Example: Suppose there are 3 houses and the colours [1, 1, 1], which means all the houses are coloured blue. If the Mayor repaints the second house to red, we will have the colours as [1, 0, 1]. We can see that all the neighbours will be happy. Hence, the minimum number of houses to be repainted is 1.
Detailed explanation ( Input/output format, Notes, Images )
Input Format:
The first line contains ‘T’, denoting the number of test cases.
The first line of each test case contains two integers, ‘N’ denoting the number of houses.
The second line of each test case contains an array ‘color’ containing ‘N’ space-separated integers.
For each test case, print a single integer, denoting the minimum number of houses that need to be repainted.
You are not required to print the expected output. It has already been taken care of. Just implement the function.
Constraints:
1 <= T <= 10
1 <= N <= 10^5
0 <= color[i] <= 1
Time Limit: 1 sec
Sample Input 1:
2
4
1 0 0 1
2
1 0
Sample Output 1:
2
0
Explanation for Sample Input 1:
In the first test case, the colours are [1, 0, 0, 1]. If we change the colours of the third and fourth houses, the colours will then be [1, 0, 1, 0]. Hence, the minimum number of houses to be repainted is 2.
In the second test case, we can see that all the residents are already happy. Hence, we do not need to repaint any house.
Sample Input 2:
2
2
1 1
5
1 1 1 1 1
Sample Output 2:
1
2
Hint
Hint 1
Can we find a pattern of how the final colours will look like?
Approaches (1)
Approach 1
Greedy
If we closely look at the pattern of houses, we can see that the colours will have to be alternate with only the starting colour deciding all the other colours.

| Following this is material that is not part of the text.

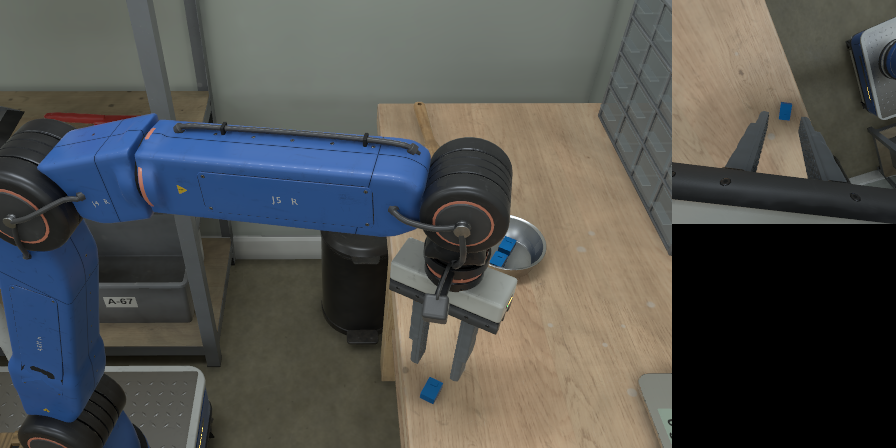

Hence, the colours will be either [0, 1, 0, … ] or [1, 0, 1, …]. We will try making both the patterns and return the minimum value.
The steps are as follows:
- Initialise Two variables ‘count1’ and ‘count2’ to 0, denoting the minimum houses to be repainted to get the first and second patterns, respectively.
- Traverse from i = 0 to i = ‘N - 1’.
- If the colour of the colour[i] does not match according to the first pattern.
- Increment ‘count1’.
- If the colour of the colour[i] does not match according to the second pattern.
- Increment ‘count2’.
- If the colour of the colour[i] does not match according to the first pattern.
- Return min(count1, count2).
Time Complexity
O(N), where ‘N’ is the number of houses.
There are two final color patterns, and we are checking both of them using a single traversal. Hence, the overall complexity is O(N).
Space Complexity
O(1).
We are using constant space.
Code Solution
(100% EXP penalty)
Happy Residents
C++ (g++ 5.4)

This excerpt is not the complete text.